Positano ne s'étale pas : elle grimpe. Depuis le pont du navire, le village semble suspendu à la falaise, cascade de maisons blanches, roses et safran dégringolant vers une plage de galets gris. Au centre brille la coupole de majolique jaune, verte et bleue de l'église Santa Maria Assunta, repère de tous les navigateurs de la côte amalfitaine. John Steinbeck, de passage en 1953, écrivait que l'endroit ne semblait pas tout à fait réel tant qu'on y était encore. L'escale permet de vérifier sur place.
Arriver par la mer, comme il se doit
Les navires mouillent au large et les chaloupes accostent au débarcadère de la Spiaggia Grande, la plage principale. C'est la meilleure des arrivées : le bourg entier se déploie face à la mer pendant la traversée. À terre, tout se fait à pied, en acceptant une règle simple : ici, chaque déplacement implique des marches. Chaussures confortables exigées, mais les efforts se comptent en minutes et les récompenses en panoramas.
Santa Maria Assunta et sa Vierge noire
À deux pas du rivage, l'église Santa Maria Assunta abrite une icône byzantine de la Vierge noire, à laquelle la légende locale attribue la fondation même du village : le tableau, transporté par bateau, aurait exigé d'être débarqué ici. Sous la coupole de faïence, l'intérieur néoclassique surprend par sa clarté. En ressortant, levez les yeux : le campanile et les bougainvilliers composent la scène la plus photographiée du littoral amalfitain.
La via dei Mulini et les ateliers
La rue qui s'élève depuis le front de mer, la via dei Mulini, concentre ce qui fait la réputation artisanale de Positano : sandales de cuir cousues à la demande, robes de lin léger héritées de la moda Positano des années 1960, céramiques peintes et citrons en tout format, du limoncello aux savons. Les prix se négocient peu, mais le lèche-vitrine sous les treilles reste un plaisir gratuit.
Fornillo, la plage des habitués
Depuis le débarcadère, un sentier accroché à la falaise contourne la tour de guet et rejoint en une dizaine de minutes la plage de Fornillo, plus calme que sa grande voisine. Galets gris, eau profonde d'un bleu dense, quelques établissements de bain : c'est l'endroit où souffler entre deux montées d'escaliers, un citron pressé à la main.

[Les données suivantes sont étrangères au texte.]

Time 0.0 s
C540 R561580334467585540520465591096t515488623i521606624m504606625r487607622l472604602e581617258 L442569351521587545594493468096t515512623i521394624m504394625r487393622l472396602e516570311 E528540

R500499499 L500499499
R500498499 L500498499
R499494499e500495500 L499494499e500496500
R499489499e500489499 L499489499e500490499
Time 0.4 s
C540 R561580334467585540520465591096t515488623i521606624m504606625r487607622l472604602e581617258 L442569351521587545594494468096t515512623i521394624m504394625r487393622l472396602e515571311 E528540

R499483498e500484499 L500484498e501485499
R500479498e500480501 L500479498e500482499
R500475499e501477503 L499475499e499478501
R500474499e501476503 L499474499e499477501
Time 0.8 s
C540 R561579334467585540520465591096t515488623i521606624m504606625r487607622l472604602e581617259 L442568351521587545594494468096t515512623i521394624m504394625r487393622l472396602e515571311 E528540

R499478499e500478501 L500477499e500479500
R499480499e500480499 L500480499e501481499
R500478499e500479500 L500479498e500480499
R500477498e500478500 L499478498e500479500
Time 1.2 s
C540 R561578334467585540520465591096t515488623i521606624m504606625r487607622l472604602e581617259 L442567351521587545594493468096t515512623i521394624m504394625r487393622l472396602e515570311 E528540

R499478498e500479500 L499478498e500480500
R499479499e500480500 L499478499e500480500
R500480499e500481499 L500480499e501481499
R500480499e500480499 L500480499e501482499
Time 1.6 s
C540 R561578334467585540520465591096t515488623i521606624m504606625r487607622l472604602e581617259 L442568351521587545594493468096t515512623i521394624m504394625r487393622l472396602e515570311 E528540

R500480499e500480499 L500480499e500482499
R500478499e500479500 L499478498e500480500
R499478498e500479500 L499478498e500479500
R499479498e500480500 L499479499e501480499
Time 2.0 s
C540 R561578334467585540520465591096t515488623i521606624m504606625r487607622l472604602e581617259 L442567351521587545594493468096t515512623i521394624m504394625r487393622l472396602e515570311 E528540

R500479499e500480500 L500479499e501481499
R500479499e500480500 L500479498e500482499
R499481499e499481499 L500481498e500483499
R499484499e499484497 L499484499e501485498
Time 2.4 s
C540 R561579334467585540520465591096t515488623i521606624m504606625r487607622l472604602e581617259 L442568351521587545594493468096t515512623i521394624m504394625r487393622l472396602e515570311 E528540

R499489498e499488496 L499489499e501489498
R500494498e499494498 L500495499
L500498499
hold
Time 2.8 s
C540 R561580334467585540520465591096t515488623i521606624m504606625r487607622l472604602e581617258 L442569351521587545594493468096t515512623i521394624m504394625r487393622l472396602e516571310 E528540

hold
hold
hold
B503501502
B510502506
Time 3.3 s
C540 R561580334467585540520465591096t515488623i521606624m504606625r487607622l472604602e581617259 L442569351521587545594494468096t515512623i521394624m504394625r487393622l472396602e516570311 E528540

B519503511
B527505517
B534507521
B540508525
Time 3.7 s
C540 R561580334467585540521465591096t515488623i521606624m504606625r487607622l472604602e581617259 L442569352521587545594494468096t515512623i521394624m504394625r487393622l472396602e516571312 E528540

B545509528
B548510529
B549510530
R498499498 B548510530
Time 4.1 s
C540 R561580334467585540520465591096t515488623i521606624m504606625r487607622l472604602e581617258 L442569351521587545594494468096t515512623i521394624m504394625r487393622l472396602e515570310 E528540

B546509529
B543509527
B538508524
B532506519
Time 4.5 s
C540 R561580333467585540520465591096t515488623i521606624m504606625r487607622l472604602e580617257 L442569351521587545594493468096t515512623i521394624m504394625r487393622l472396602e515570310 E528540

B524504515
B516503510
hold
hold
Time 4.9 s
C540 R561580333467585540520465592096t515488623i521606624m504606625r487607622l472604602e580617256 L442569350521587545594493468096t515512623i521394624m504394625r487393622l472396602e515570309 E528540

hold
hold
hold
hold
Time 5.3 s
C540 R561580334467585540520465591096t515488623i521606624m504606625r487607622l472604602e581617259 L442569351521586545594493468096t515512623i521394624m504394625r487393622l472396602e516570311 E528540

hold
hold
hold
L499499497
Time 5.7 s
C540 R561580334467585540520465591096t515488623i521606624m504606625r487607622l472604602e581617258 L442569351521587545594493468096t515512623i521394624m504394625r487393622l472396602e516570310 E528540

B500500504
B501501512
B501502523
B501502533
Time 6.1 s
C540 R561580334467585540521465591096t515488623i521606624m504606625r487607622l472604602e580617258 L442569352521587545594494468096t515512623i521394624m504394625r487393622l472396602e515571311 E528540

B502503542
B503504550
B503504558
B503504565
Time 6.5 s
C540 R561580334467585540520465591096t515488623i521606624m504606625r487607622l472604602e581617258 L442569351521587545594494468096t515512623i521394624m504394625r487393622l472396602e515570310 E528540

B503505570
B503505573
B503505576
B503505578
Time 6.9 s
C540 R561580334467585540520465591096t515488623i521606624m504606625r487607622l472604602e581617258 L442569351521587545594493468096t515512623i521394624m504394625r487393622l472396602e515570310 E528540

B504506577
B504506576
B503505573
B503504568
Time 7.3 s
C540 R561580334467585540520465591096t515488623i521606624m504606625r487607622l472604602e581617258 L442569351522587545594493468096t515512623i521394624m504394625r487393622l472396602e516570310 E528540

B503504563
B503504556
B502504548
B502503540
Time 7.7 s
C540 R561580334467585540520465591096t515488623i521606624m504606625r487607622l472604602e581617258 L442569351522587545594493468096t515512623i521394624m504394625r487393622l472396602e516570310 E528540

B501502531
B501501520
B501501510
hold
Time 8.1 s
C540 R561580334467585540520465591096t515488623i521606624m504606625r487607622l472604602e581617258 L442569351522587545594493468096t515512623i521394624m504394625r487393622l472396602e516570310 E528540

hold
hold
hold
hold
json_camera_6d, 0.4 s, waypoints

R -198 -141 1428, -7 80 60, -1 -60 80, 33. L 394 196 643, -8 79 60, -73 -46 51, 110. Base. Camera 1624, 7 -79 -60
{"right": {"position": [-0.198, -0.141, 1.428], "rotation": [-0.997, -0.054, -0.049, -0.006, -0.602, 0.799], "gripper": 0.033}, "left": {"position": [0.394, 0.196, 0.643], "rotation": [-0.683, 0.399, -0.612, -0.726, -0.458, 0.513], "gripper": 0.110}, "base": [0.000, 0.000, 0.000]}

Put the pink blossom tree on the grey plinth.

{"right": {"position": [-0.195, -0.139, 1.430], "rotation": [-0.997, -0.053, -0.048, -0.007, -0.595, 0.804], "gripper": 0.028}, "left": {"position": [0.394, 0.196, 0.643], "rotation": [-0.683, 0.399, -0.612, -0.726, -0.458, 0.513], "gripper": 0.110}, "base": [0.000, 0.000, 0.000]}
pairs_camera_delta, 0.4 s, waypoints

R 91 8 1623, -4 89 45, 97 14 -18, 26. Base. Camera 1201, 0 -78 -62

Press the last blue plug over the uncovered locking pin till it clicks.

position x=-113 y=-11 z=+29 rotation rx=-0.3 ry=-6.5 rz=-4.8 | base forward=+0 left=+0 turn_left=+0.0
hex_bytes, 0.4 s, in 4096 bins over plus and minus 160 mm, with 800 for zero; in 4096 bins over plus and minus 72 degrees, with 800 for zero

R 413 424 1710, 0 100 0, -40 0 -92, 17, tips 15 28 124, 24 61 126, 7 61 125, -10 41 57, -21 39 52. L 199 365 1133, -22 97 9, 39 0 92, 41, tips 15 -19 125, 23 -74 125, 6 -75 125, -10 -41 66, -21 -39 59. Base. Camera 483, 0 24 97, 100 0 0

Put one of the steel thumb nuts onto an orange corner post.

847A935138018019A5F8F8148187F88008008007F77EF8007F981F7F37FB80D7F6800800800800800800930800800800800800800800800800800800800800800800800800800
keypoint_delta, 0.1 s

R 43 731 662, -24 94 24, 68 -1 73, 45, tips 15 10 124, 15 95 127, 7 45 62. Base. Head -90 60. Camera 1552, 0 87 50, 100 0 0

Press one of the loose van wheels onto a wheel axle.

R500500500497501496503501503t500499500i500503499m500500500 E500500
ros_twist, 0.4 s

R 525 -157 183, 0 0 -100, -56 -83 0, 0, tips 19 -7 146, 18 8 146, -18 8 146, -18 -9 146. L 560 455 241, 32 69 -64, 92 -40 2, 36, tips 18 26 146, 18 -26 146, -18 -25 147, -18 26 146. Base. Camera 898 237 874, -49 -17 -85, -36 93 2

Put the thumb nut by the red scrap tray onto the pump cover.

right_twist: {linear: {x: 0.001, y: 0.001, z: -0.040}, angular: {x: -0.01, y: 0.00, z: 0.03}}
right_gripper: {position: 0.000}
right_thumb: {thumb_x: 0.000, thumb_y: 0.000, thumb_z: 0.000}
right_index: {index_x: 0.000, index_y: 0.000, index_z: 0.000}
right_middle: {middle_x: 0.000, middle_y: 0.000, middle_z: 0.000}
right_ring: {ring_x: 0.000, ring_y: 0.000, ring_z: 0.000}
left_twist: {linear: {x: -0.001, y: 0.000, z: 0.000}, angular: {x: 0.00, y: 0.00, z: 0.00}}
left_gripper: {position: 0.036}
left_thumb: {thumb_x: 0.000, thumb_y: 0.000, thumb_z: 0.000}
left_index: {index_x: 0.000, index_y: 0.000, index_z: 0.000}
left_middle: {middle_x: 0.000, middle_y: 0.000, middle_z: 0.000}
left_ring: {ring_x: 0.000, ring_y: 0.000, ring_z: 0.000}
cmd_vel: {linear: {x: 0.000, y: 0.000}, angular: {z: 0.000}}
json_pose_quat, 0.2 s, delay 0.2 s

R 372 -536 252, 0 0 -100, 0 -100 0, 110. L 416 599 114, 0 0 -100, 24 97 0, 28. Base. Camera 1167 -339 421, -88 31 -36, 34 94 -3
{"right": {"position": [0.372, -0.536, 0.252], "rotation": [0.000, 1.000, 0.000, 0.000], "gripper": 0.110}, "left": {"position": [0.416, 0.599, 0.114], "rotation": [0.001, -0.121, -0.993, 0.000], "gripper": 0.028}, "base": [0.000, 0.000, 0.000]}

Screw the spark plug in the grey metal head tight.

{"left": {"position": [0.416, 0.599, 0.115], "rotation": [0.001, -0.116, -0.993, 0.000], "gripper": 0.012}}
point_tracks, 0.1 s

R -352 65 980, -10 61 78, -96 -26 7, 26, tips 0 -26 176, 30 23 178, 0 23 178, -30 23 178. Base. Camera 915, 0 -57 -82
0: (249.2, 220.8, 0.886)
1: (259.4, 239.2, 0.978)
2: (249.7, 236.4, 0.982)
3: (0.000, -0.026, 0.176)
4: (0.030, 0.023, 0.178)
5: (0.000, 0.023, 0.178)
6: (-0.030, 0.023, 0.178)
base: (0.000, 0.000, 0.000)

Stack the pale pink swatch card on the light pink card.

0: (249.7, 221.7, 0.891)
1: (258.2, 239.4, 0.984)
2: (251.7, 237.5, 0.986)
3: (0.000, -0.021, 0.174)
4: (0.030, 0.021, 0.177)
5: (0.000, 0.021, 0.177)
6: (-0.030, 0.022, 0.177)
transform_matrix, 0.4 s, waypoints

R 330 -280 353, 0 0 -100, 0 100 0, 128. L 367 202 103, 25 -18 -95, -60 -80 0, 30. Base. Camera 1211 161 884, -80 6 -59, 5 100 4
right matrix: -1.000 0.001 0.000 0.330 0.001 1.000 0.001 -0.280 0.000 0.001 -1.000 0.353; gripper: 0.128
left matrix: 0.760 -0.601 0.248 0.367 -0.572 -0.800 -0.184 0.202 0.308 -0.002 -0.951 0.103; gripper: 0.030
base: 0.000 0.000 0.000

Le sentier lui-même vaut le déplacement : il ménage, entre deux bosquets, des vues cadrées sur les toits en cascade.
Une pause à table
Les terrasses face à la mer servent la cuisine simple de la côte : spaghettis aux palourdes, poisson du jour, tomates et mozzarella. Au dessert, cherchez la delizia al limone, dôme de génoise nappé de crème au citron, né sur cette côte et devenu son emblème sucré. Un espresso serré, et les escaliers paraissent soudain moins raides.
Prendre de la hauteur
Les ruelles hautes du village, vers la Chiesa Nuova, offrent des perspectives plongeantes sur la coupole et la baie, à quinze ou vingt minutes de montée. Les randonneurs aguerris entendront parler du Sentier des Dieux, qui court sur les crêtes, loin au-dessus des flots; l'itinéraire complet demande toutefois une demi-journée et une bonne organisation, à réserver aux escales longues ou aux excursions encadrées.
À rapporter dans ses bagages
- Une paire de sandales faites main, ajustées en boutique en quelques minutes
- Du limoncello artisanal ou des écorces de citron confites
- Une céramique peinte aux motifs d'agrumes, spécialité de la côte
Le retour vers le navire
Depuis la chaloupe qui s'éloigne, le village remonte lentement dans le cadre : d'abord le rivage, puis la coupole vernissée, enfin les dernières maisons accrochées sous la montagne. Steinbeck avait raison : c'est une fois reparti que Positano devient tout à fait réelle, et qu'elle commence à manquer.